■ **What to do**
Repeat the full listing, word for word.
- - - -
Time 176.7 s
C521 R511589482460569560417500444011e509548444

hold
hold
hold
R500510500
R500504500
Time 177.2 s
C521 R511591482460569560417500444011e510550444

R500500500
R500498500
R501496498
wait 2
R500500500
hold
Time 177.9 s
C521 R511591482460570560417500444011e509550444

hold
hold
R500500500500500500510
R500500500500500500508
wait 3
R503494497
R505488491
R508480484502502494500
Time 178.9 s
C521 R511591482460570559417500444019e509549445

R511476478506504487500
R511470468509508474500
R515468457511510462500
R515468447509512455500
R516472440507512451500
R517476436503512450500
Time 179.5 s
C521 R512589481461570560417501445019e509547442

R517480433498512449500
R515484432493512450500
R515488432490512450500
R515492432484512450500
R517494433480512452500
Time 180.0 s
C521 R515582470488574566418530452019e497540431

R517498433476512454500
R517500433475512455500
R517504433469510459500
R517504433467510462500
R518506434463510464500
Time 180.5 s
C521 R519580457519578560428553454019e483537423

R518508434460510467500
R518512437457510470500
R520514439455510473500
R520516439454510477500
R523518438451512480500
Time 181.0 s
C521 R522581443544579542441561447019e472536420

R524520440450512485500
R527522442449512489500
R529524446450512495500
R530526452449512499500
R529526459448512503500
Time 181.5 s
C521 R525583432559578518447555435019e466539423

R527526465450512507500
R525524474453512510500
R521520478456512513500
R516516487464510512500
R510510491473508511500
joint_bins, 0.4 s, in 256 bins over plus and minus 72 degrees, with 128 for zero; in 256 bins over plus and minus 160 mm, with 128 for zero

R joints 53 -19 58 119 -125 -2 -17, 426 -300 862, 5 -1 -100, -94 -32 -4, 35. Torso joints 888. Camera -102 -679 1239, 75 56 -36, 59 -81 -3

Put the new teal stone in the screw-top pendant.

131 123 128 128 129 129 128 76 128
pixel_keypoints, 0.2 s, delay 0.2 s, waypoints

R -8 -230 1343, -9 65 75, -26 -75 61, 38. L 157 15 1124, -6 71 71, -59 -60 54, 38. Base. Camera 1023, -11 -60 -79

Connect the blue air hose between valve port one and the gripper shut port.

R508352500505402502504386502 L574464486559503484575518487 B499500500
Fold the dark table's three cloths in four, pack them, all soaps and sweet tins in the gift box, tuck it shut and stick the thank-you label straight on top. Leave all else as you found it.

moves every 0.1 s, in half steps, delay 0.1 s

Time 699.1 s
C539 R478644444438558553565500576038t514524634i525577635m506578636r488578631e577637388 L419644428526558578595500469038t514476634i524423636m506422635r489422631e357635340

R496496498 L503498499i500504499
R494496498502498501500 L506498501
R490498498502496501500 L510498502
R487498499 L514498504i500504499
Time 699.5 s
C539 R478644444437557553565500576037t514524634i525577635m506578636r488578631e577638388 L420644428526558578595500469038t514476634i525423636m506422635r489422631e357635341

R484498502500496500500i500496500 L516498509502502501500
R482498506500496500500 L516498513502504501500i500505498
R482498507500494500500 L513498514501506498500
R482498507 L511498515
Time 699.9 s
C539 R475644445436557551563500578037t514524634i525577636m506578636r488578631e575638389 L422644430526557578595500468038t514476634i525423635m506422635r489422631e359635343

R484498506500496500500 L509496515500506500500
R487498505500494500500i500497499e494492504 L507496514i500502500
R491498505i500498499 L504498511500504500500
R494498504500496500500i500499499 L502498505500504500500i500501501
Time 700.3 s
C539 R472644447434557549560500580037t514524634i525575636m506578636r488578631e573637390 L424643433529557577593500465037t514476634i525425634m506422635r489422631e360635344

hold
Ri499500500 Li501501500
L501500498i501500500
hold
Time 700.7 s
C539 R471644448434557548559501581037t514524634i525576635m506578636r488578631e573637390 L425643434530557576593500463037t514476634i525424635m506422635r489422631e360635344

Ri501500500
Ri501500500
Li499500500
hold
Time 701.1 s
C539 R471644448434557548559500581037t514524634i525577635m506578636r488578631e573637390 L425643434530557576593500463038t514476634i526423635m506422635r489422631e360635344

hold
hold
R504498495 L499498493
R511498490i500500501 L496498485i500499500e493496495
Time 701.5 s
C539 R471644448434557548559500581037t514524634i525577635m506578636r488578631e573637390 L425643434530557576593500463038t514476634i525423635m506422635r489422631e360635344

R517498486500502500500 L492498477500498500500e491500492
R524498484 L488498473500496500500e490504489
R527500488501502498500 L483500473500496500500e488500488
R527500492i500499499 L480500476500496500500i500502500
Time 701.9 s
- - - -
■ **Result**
Time 176.7 s
C521 R511589482460569560417500444011e509548444

hold
hold
hold
R500510500
R500504500
Time 177.2 s
C521 R511591482460569560417500444011e510550444

R500500500
R500498500
R501496498
wait 2
R500500500
hold
Time 177.9 s
C521 R511591482460570560417500444011e509550444

hold
hold
R500500500500500500510
R500500500500500500508
wait 3
R503494497
R505488491
R508480484502502494500
Time 178.9 s
C521 R511591482460570559417500444019e509549445

R511476478506504487500
R511470468509508474500
R515468457511510462500
R515468447509512455500
R516472440507512451500
R517476436503512450500
Time 179.5 s
C521 R512589481461570560417501445019e509547442

R517480433498512449500
R515484432493512450500
R515488432490512450500
R515492432484512450500
R517494433480512452500
Time 180.0 s
C521 R515582470488574566418530452019e497540431

R517498433476512454500
R517500433475512455500
R517504433469510459500
R517504433467510462500
R518506434463510464500
Time 180.5 s
C521 R519580457519578560428553454019e483537423

R518508434460510467500
R518512437457510470500
R520514439455510473500
R520516439454510477500
R523518438451512480500
Time 181.0 s
C521 R522581443544579542441561447019e472536420

R524520440450512485500
R527522442449512489500
R529524446450512495500
R530526452449512499500
R529526459448512503500
Time 181.5 s
C521 R525583432559578518447555435019e466539423

R527526465450512507500
R525524474453512510500
R521520478456512513500
R516516487464510512500
R510510491473508511500
joint_bins, 0.4 s, in 256 bins over plus and minus 72 degrees, with 128 for zero; in 256 bins over plus and minus 160 mm, with 128 for zero

R joints 53 -19 58 119 -125 -2 -17, 426 -300 862, 5 -1 -100, -94 -32 -4, 35. Torso joints 888. Camera -102 -679 1239, 75 56 -36, 59 -81 -3

Put the new teal stone in the screw-top pendant.

131 123 128 128 129 129 128 76 128
pixel_keypoints, 0.2 s, delay 0.2 s, waypoints

R -8 -230 1343, -9 65 75, -26 -75 61, 38. L 157 15 1124, -6 71 71, -59 -60 54, 38. Base. Camera 1023, -11 -60 -79

Connect the blue air hose between valve port one and the gripper shut port.

R508352500505402502504386502 L574464486559503484575518487 B499500500
Fold the dark table's three cloths in four, pack them, all soaps and sweet tins in the gift box, tuck it shut and stick the thank-you label straight on top. Leave all else as you found it.

moves every 0.1 s, in half steps, delay 0.1 s

Time 699.1 s
C539 R478644444438558553565500576038t514524634i525577635m506578636r488578631e577637388 L419644428526558578595500469038t514476634i524423636m506422635r489422631e357635340

R496496498 L503498499i500504499
R494496498502498501500 L506498501
R490498498502496501500 L510498502
R487498499 L514498504i500504499
Time 699.5 s
C539 R478644444437557553565500576037t514524634i525577635m506578636r488578631e577638388 L420644428526558578595500469038t514476634i525423636m506422635r489422631e357635341

R484498502500496500500i500496500 L516498509502502501500
R482498506500496500500 L516498513502504501500i500505498
R482498507500494500500 L513498514501506498500
R482498507 L511498515
Time 699.9 s
C539 R475644445436557551563500578037t514524634i525577636m506578636r488578631e575638389 L422644430526557578595500468038t514476634i525423635m506422635r489422631e359635343

R484498506500496500500 L509496515500506500500
R487498505500494500500i500497499e494492504 L507496514i500502500
R491498505i500498499 L504498511500504500500
R494498504500496500500i500499499 L502498505500504500500i500501501
Time 700.3 s
C539 R472644447434557549560500580037t514524634i525575636m506578636r488578631e573637390 L424643433529557577593500465037t514476634i525425634m506422635r489422631e360635344

hold
Ri499500500 Li501501500
L501500498i501500500
hold
Time 700.7 s
C539 R471644448434557548559501581037t514524634i525576635m506578636r488578631e573637390 L425643434530557576593500463037t514476634i525424635m506422635r489422631e360635344

Ri501500500
Ri501500500
Li499500500
hold
Time 701.1 s
C539 R471644448434557548559500581037t514524634i525577635m506578636r488578631e573637390 L425643434530557576593500463038t514476634i526423635m506422635r489422631e360635344

hold
hold
R504498495 L499498493
R511498490i500500501 L496498485i500499500e493496495
Time 701.5 s
C539 R471644448434557548559500581037t514524634i525577635m506578636r488578631e573637390 L425643434530557576593500463038t514476634i525423635m506422635r489422631e360635344

R517498486500502500500 L492498477500498500500e491500492
R524498484 L488498473500496500500e490504489
R527500488501502498500 L483500473500496500500e488500488
R527500492i500499499 L480500476500496500500i500502500
Time 701.9 s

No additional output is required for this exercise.